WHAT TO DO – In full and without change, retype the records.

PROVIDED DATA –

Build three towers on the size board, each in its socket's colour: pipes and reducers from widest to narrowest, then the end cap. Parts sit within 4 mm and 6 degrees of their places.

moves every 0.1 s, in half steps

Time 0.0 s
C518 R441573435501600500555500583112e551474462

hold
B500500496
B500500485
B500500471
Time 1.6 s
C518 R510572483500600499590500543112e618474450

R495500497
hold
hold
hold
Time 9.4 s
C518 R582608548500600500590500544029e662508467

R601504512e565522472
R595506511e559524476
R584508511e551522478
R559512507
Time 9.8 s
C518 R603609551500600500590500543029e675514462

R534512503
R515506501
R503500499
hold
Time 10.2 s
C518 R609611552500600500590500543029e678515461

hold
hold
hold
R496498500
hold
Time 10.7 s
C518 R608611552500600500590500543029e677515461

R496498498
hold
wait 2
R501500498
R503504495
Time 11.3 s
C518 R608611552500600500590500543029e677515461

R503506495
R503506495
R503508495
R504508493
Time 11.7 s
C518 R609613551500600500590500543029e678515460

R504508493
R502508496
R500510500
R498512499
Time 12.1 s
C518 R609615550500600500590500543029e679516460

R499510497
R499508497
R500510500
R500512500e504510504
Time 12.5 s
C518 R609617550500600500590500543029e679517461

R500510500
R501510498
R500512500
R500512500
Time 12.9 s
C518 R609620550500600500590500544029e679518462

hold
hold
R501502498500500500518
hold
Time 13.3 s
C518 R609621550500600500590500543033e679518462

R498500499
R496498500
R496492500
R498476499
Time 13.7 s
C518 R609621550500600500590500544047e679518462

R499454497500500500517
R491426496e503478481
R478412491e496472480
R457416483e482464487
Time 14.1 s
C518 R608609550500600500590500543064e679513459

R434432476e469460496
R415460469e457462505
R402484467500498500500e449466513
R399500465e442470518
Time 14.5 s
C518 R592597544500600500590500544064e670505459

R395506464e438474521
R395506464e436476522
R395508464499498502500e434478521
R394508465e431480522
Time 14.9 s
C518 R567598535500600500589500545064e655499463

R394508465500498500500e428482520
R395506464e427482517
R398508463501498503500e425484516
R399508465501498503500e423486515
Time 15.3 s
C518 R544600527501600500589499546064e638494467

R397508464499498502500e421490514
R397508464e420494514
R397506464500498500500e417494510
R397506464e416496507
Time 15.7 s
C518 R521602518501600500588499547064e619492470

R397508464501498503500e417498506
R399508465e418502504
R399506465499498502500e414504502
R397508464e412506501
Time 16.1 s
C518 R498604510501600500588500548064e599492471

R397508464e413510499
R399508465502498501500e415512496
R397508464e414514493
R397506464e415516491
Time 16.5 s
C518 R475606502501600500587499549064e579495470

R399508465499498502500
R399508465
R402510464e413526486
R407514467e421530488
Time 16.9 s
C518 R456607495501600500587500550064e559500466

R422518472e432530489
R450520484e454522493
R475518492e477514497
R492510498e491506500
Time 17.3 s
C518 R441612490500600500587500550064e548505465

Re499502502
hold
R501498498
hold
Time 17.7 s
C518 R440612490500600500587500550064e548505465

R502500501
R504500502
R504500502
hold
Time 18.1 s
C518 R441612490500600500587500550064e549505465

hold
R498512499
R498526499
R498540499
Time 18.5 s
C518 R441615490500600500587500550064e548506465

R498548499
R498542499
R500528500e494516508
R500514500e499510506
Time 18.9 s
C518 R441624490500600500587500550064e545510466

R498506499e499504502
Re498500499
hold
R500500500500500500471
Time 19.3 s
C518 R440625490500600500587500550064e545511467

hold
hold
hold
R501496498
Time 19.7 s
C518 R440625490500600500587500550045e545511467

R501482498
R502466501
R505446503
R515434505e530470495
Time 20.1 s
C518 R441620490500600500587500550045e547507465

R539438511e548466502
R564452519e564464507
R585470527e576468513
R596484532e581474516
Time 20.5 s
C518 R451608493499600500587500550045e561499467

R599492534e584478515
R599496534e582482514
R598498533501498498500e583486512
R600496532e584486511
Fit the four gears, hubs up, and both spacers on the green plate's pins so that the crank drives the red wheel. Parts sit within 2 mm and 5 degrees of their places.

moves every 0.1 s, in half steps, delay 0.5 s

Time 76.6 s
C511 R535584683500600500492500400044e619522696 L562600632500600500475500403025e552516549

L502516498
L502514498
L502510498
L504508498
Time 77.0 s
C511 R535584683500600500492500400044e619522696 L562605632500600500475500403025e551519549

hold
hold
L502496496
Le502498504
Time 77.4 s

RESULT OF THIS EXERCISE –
Build three towers on the size board, each in its socket's colour: pipes and reducers from widest to narrowest, then the end cap. Parts sit within 4 mm and 6 degrees of their places.

moves every 0.1 s, in half steps

Time 0.0 s
C518 R441573435501600500555500583112e551474462

hold
B500500496
B500500485
B500500471
Time 1.6 s
C518 R510572483500600499590500543112e618474450

R495500497
hold
hold
hold
Time 9.4 s
C518 R582608548500600500590500544029e662508467

R601504512e565522472
R595506511e559524476
R584508511e551522478
R559512507
Time 9.8 s
C518 R603609551500600500590500543029e675514462

R534512503
R515506501
R503500499
hold
Time 10.2 s
C518 R609611552500600500590500543029e678515461

hold
hold
hold
R496498500
hold
Time 10.7 s
C518 R608611552500600500590500543029e677515461

R496498498
hold
wait 2
R501500498
R503504495
Time 11.3 s
C518 R608611552500600500590500543029e677515461

R503506495
R503506495
R503508495
R504508493
Time 11.7 s
C518 R609613551500600500590500543029e678515460

R504508493
R502508496
R500510500
R498512499
Time 12.1 s
C518 R609615550500600500590500543029e679516460

R499510497
R499508497
R500510500
R500512500e504510504
Time 12.5 s
C518 R609617550500600500590500543029e679517461

R500510500
R501510498
R500512500
R500512500
Time 12.9 s
C518 R609620550500600500590500544029e679518462

hold
hold
R501502498500500500518
hold
Time 13.3 s
C518 R609621550500600500590500543033e679518462

R498500499
R496498500
R496492500
R498476499
Time 13.7 s
C518 R609621550500600500590500544047e679518462

R499454497500500500517
R491426496e503478481
R478412491e496472480
R457416483e482464487
Time 14.1 s
C518 R608609550500600500590500543064e679513459

R434432476e469460496
R415460469e457462505
R402484467500498500500e449466513
R399500465e442470518
Time 14.5 s
C518 R592597544500600500590500544064e670505459

R395506464e438474521
R395506464e436476522
R395508464499498502500e434478521
R394508465e431480522
Time 14.9 s
C518 R567598535500600500589500545064e655499463

R394508465500498500500e428482520
R395506464e427482517
R398508463501498503500e425484516
R399508465501498503500e423486515
Time 15.3 s
C518 R544600527501600500589499546064e638494467

R397508464499498502500e421490514
R397508464e420494514
R397506464500498500500e417494510
R397506464e416496507
Time 15.7 s
C518 R521602518501600500588499547064e619492470

R397508464501498503500e417498506
R399508465e418502504
R399506465499498502500e414504502
R397508464e412506501
Time 16.1 s
C518 R498604510501600500588500548064e599492471

R397508464e413510499
R399508465502498501500e415512496
R397508464e414514493
R397506464e415516491
Time 16.5 s
C518 R475606502501600500587499549064e579495470

R399508465499498502500
R399508465
R402510464e413526486
R407514467e421530488
Time 16.9 s
C518 R456607495501600500587500550064e559500466

R422518472e432530489
R450520484e454522493
R475518492e477514497
R492510498e491506500
Time 17.3 s
C518 R441612490500600500587500550064e548505465

Re499502502
hold
R501498498
hold
Time 17.7 s
C518 R440612490500600500587500550064e548505465

R502500501
R504500502
R504500502
hold
Time 18.1 s
C518 R441612490500600500587500550064e549505465

hold
R498512499
R498526499
R498540499
Time 18.5 s
C518 R441615490500600500587500550064e548506465

R498548499
R498542499
R500528500e494516508
R500514500e499510506
Time 18.9 s
C518 R441624490500600500587500550064e545510466

R498506499e499504502
Re498500499
hold
R500500500500500500471
Time 19.3 s
C518 R440625490500600500587500550064e545511467

hold
hold
hold
R501496498
Time 19.7 s
C518 R440625490500600500587500550045e545511467

R501482498
R502466501
R505446503
R515434505e530470495
Time 20.1 s
C518 R441620490500600500587500550045e547507465

R539438511e548466502
R564452519e564464507
R585470527e576468513
R596484532e581474516
Time 20.5 s
C518 R451608493499600500587500550045e561499467

R599492534e584478515
R599496534e582482514
R598498533501498498500e583486512
R600496532e584486511
Fit the four gears, hubs up, and both spacers on the green plate's pins so that the crank drives the red wheel. Parts sit within 2 mm and 5 degrees of their places.

moves every 0.1 s, in half steps, delay 0.5 s

Time 76.6 s
C511 R535584683500600500492500400044e619522696 L562600632500600500475500403025e552516549

L502516498
L502514498
L502510498
L504508498
Time 77.0 s
C511 R535584683500600500492500400044e619522696 L562605632500600500475500403025e551519549

hold
hold
L502496496
Le502498504
Time 77.4 s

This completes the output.